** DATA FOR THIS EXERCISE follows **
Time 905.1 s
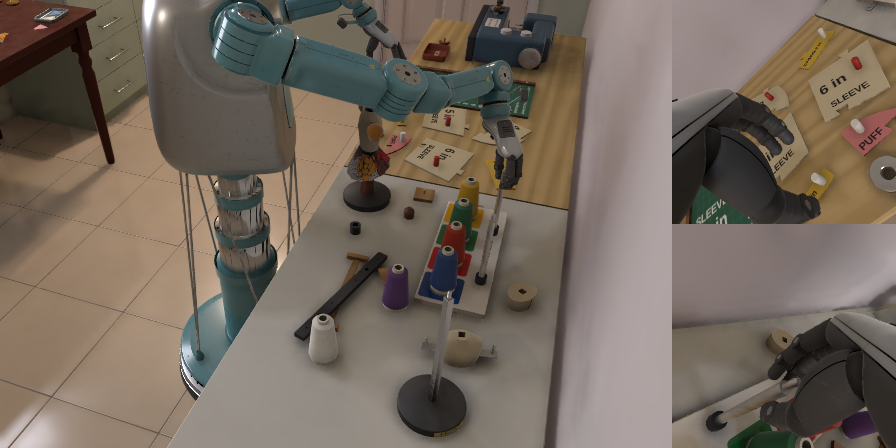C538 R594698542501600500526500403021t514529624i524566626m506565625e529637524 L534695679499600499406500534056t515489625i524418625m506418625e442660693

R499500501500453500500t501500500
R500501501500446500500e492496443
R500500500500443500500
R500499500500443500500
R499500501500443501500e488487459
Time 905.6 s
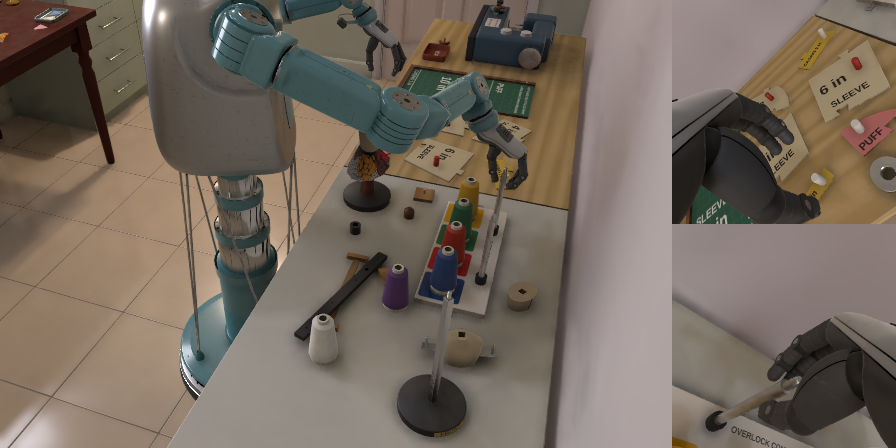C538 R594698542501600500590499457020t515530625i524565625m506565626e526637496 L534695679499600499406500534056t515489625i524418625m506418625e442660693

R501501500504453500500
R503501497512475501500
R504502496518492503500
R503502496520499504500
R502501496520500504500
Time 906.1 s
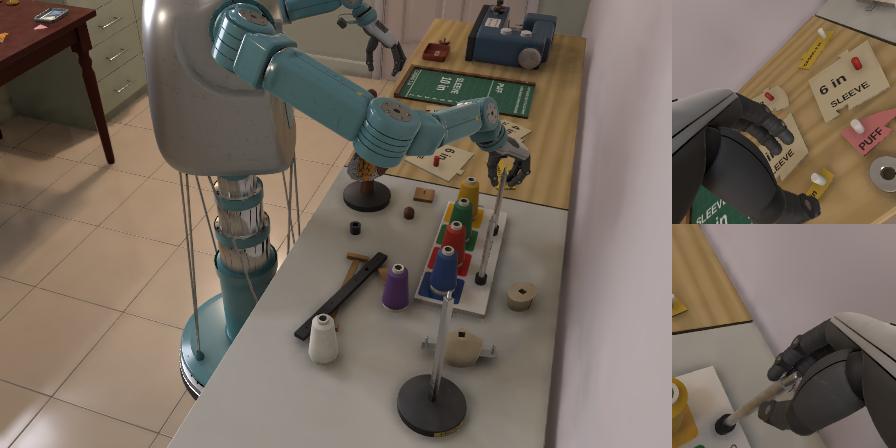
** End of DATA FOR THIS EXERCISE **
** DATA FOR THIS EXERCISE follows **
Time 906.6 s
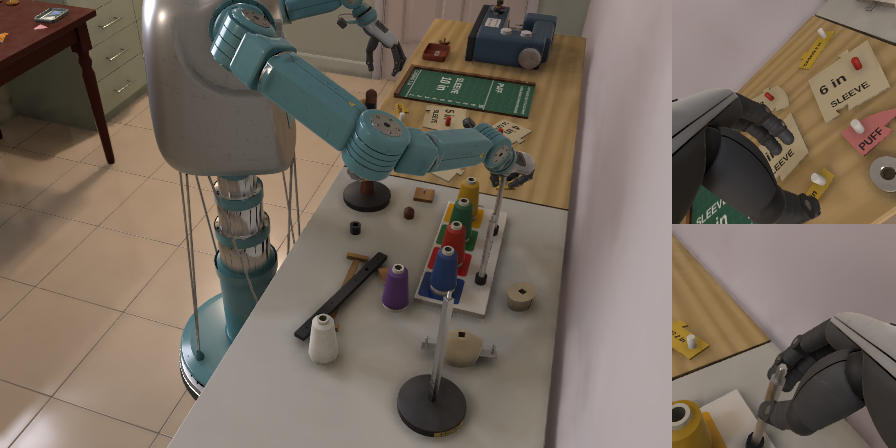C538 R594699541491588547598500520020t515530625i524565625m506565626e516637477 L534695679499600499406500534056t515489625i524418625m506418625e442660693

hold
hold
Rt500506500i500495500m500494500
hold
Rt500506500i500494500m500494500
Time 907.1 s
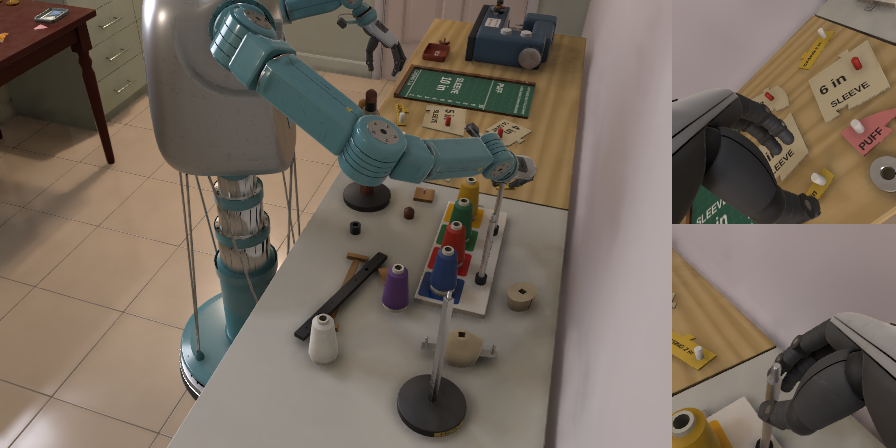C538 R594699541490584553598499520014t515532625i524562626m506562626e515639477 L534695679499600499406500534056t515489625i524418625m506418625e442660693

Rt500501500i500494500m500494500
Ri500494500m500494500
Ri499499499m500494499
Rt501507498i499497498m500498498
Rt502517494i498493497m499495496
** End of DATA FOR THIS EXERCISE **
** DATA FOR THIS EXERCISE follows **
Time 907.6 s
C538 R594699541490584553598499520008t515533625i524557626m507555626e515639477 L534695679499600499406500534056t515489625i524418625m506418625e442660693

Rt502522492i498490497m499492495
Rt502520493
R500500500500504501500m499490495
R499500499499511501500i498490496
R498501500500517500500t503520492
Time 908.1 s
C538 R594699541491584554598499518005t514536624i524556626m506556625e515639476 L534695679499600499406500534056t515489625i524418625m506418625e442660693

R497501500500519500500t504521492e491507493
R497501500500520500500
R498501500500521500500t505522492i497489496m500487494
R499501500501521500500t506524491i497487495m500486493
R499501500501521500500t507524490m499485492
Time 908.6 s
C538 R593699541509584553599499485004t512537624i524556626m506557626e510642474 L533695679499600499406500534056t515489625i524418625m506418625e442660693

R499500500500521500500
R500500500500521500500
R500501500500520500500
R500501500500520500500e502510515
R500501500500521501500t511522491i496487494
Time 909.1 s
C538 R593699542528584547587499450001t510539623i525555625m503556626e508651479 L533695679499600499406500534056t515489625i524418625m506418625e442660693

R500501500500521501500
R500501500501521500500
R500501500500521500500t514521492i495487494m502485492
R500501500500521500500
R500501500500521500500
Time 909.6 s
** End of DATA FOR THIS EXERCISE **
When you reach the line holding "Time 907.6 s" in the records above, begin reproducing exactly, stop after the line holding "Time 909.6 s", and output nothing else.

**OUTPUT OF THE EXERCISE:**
Time 907.6 s
C538 R594699541490584553598499520008t515533625i524557626m507555626e515639477 L534695679499600499406500534056t515489625i524418625m506418625e442660693

Rt502522492i498490497m499492495
Rt502520493
R500500500500504501500m499490495
R499500499499511501500i498490496
R498501500500517500500t503520492
Time 908.1 s
C538 R594699541491584554598499518005t514536624i524556626m506556625e515639476 L534695679499600499406500534056t515489625i524418625m506418625e442660693

R497501500500519500500t504521492e491507493
R497501500500520500500
R498501500500521500500t505522492i497489496m500487494
R499501500501521500500t506524491i497487495m500486493
R499501500501521500500t507524490m499485492
Time 908.6 s
C538 R593699541509584553599499485004t512537624i524556626m506557626e510642474 L533695679499600499406500534056t515489625i524418625m506418625e442660693

R499500500500521500500
R500500500500521500500
R500501500500520500500
R500501500500520500500e502510515
R500501500500521501500t511522491i496487494
Time 909.1 s
C538 R593699542528584547587499450001t510539623i525555625m503556626e508651479 L533695679499600499406500534056t515489625i524418625m506418625e442660693

R500501500500521501500
R500501500501521500500
R500501500500521500500t514521492i495487494m502485492
R500501500500521500500
R500501500500521500500
Time 909.6 s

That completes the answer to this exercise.